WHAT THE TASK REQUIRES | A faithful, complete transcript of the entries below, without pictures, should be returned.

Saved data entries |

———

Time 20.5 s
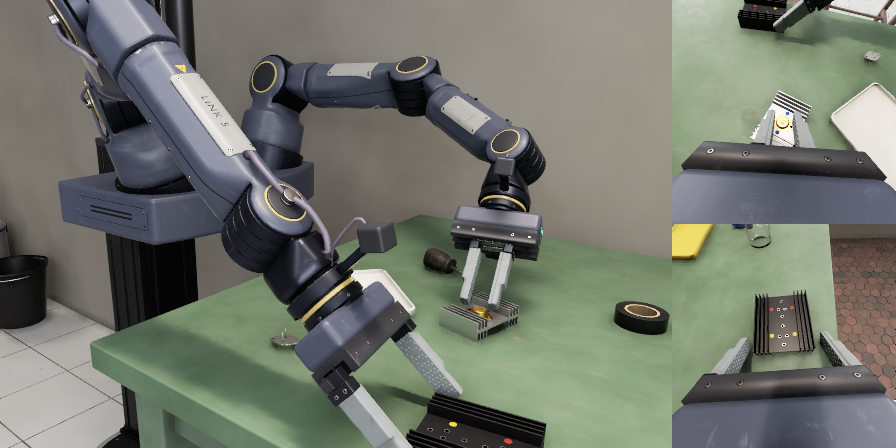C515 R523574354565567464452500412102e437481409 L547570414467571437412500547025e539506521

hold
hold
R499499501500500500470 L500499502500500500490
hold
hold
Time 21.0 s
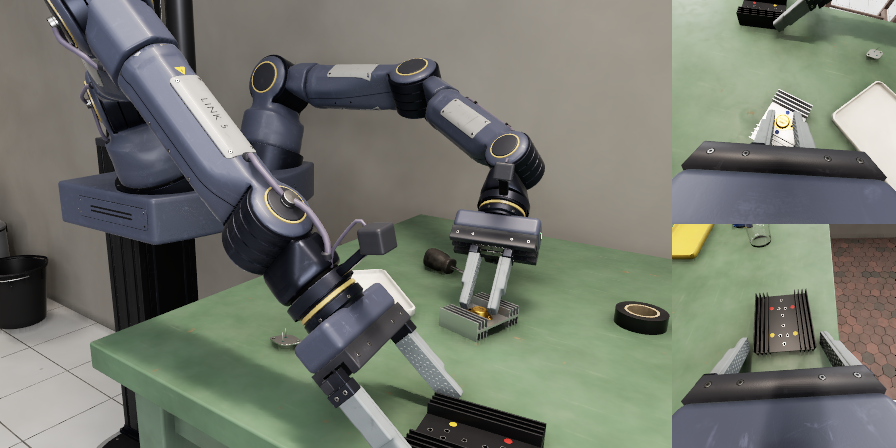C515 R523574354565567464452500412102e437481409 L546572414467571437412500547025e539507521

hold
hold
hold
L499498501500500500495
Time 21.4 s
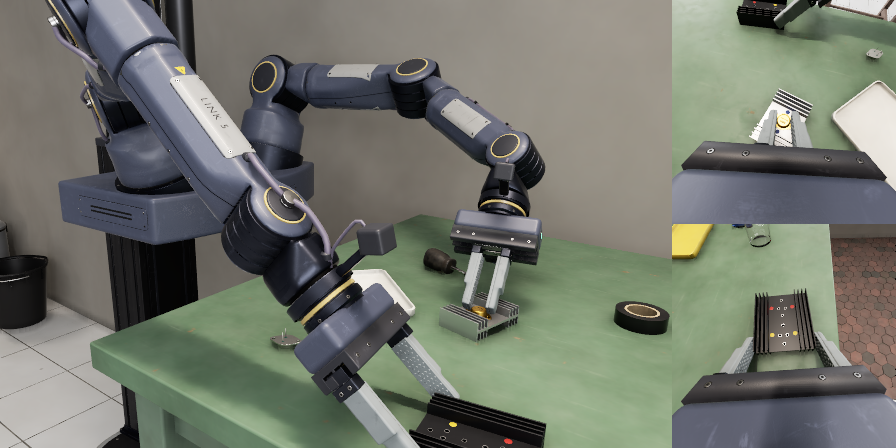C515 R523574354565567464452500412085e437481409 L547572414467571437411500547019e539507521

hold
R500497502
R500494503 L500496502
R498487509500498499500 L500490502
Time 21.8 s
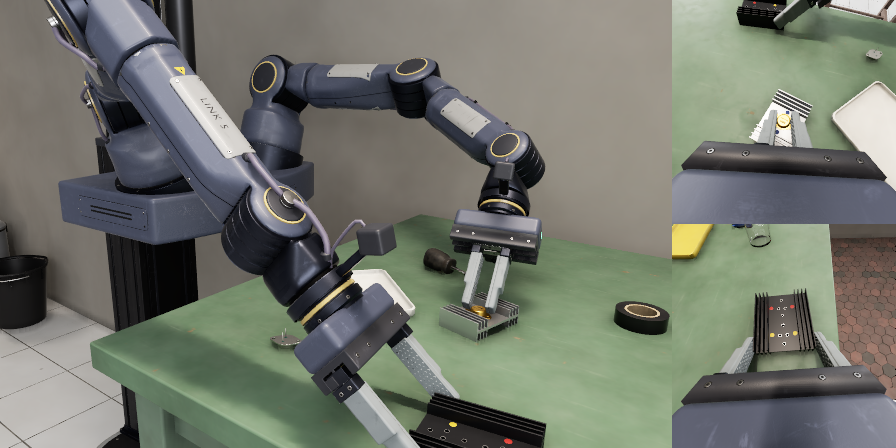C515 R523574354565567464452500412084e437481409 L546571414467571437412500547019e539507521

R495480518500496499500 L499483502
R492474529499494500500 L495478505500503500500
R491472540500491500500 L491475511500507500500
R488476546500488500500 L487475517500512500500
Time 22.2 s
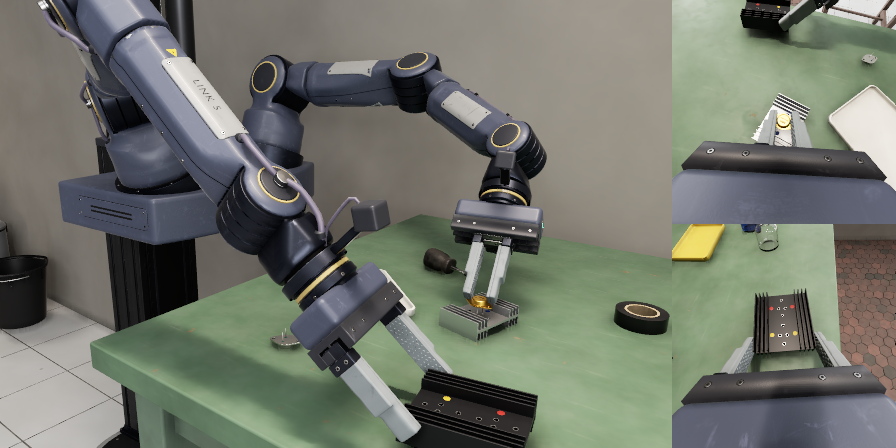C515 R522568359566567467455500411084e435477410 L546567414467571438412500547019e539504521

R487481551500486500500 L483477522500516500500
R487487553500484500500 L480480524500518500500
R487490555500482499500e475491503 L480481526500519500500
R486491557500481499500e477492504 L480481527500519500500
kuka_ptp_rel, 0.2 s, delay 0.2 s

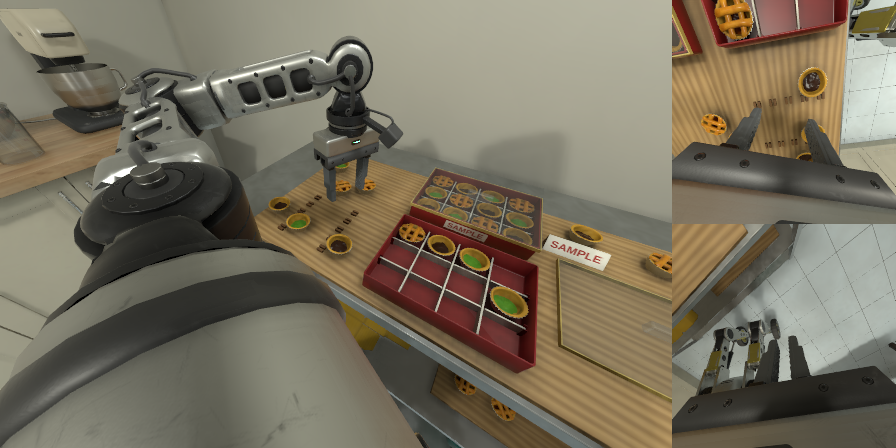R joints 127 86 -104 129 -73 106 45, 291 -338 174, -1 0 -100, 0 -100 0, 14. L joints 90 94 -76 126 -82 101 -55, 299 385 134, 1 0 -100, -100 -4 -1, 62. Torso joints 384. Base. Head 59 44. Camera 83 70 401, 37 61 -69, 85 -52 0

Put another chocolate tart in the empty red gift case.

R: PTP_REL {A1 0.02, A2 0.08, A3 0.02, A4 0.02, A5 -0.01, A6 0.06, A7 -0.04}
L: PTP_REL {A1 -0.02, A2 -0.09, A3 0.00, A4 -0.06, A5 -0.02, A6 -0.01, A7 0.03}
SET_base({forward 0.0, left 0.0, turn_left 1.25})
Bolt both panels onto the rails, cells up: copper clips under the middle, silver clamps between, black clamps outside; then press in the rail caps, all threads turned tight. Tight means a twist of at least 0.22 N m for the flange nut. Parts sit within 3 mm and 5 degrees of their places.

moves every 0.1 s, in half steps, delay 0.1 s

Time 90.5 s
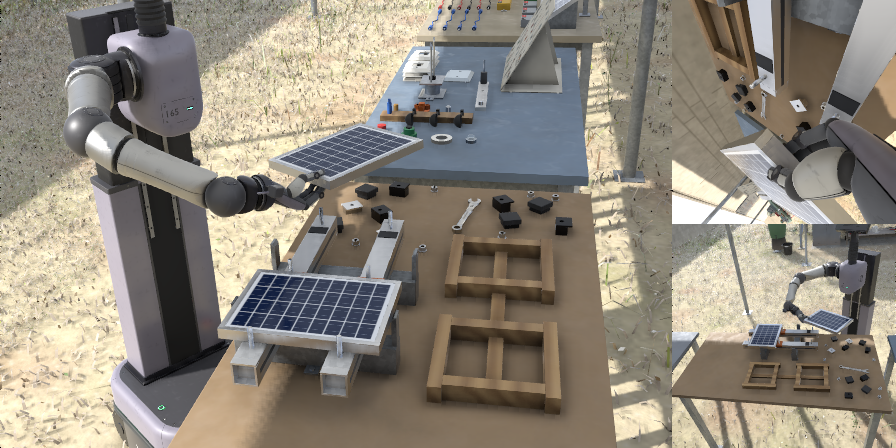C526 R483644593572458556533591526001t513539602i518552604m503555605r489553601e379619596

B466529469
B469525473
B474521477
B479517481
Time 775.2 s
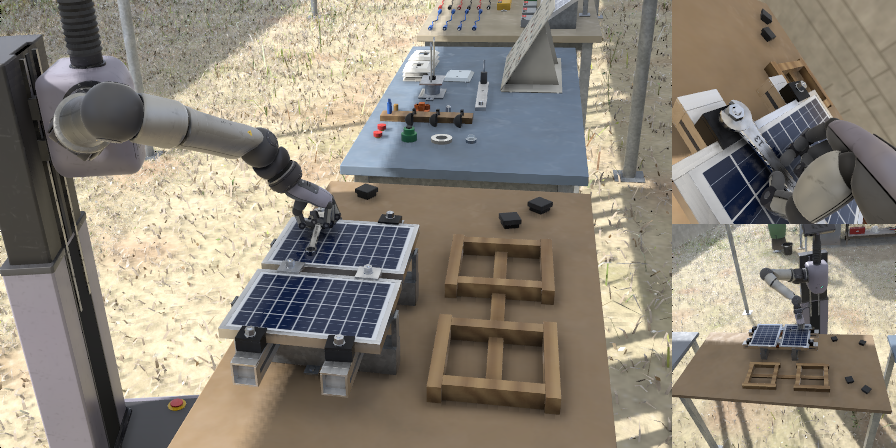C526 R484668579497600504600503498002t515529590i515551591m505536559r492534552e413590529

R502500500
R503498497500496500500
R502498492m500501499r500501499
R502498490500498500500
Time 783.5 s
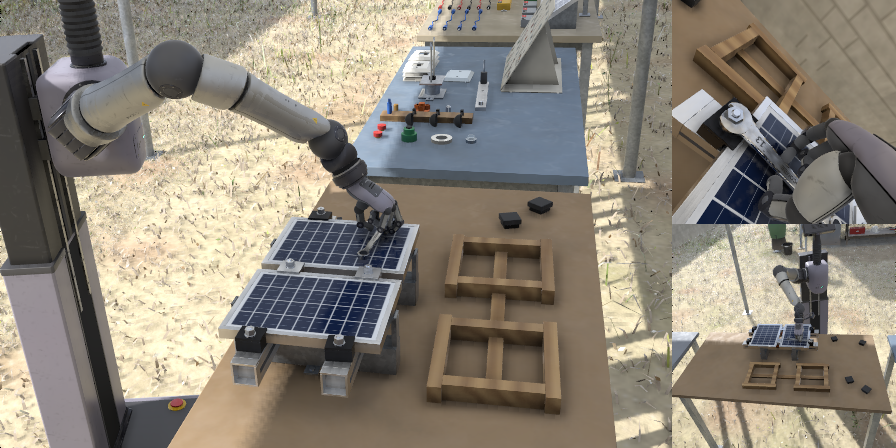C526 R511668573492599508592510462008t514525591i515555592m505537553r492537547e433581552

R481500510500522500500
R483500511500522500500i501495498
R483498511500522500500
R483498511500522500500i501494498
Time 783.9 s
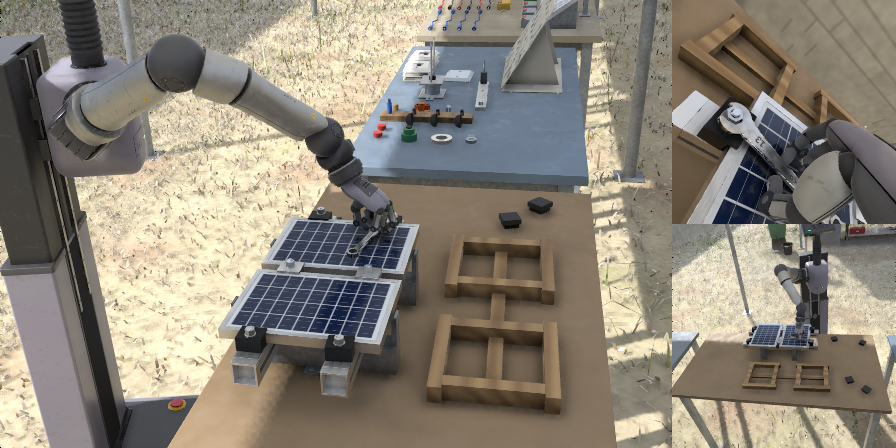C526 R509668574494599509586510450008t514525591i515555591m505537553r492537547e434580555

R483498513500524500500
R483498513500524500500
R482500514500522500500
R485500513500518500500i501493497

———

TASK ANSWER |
Time 20.5 s
C515 R523574354565567464452500412102e437481409 L547570414467571437412500547025e539506521

hold
hold
R499499501500500500470 L500499502500500500490
hold
hold
Time 21.0 s
C515 R523574354565567464452500412102e437481409 L546572414467571437412500547025e539507521

hold
hold
hold
L499498501500500500495
Time 21.4 s
C515 R523574354565567464452500412085e437481409 L547572414467571437411500547019e539507521

hold
R500497502
R500494503 L500496502
R498487509500498499500 L500490502
Time 21.8 s
C515 R523574354565567464452500412084e437481409 L546571414467571437412500547019e539507521

R495480518500496499500 L499483502
R492474529499494500500 L495478505500503500500
R491472540500491500500 L491475511500507500500
R488476546500488500500 L487475517500512500500
Time 22.2 s
C515 R522568359566567467455500411084e435477410 L546567414467571438412500547019e539504521

R487481551500486500500 L483477522500516500500
R487487553500484500500 L480480524500518500500
R487490555500482499500e475491503 L480481526500519500500
R486491557500481499500e477492504 L480481527500519500500
kuka_ptp_rel, 0.2 s, delay 0.2 s

R joints 127 86 -104 129 -73 106 45, 291 -338 174, -1 0 -100, 0 -100 0, 14. L joints 90 94 -76 126 -82 101 -55, 299 385 134, 1 0 -100, -100 -4 -1, 62. Torso joints 384. Base. Head 59 44. Camera 83 70 401, 37 61 -69, 85 -52 0

Put another chocolate tart in the empty red gift case.

R: PTP_REL {A1 0.02, A2 0.08, A3 0.02, A4 0.02, A5 -0.01, A6 0.06, A7 -0.04}
L: PTP_REL {A1 -0.02, A2 -0.09, A3 0.00, A4 -0.06, A5 -0.02, A6 -0.01, A7 0.03}
SET_base({forward 0.0, left 0.0, turn_left 1.25})
Bolt both panels onto the rails, cells up: copper clips under the middle, silver clamps between, black clamps outside; then press in the rail caps, all threads turned tight. Tight means a twist of at least 0.22 N m for the flange nut. Parts sit within 3 mm and 5 degrees of their places.

moves every 0.1 s, in half steps, delay 0.1 s

Time 90.5 s
C526 R483644593572458556533591526001t513539602i518552604m503555605r489553601e379619596

B466529469
B469525473
B474521477
B479517481
Time 775.2 s
C526 R484668579497600504600503498002t515529590i515551591m505536559r492534552e413590529

R502500500
R503498497500496500500
R502498492m500501499r500501499
R502498490500498500500
Time 783.5 s
C526 R511668573492599508592510462008t514525591i515555592m505537553r492537547e433581552

R481500510500522500500
R483500511500522500500i501495498
R483498511500522500500
R483498511500522500500i501494498
Time 783.9 s
C526 R509668574494599509586510450008t514525591i515555591m505537553r492537547e434580555

R483498513500524500500
R483498513500524500500
R482500514500522500500
R485500513500518500500i501493497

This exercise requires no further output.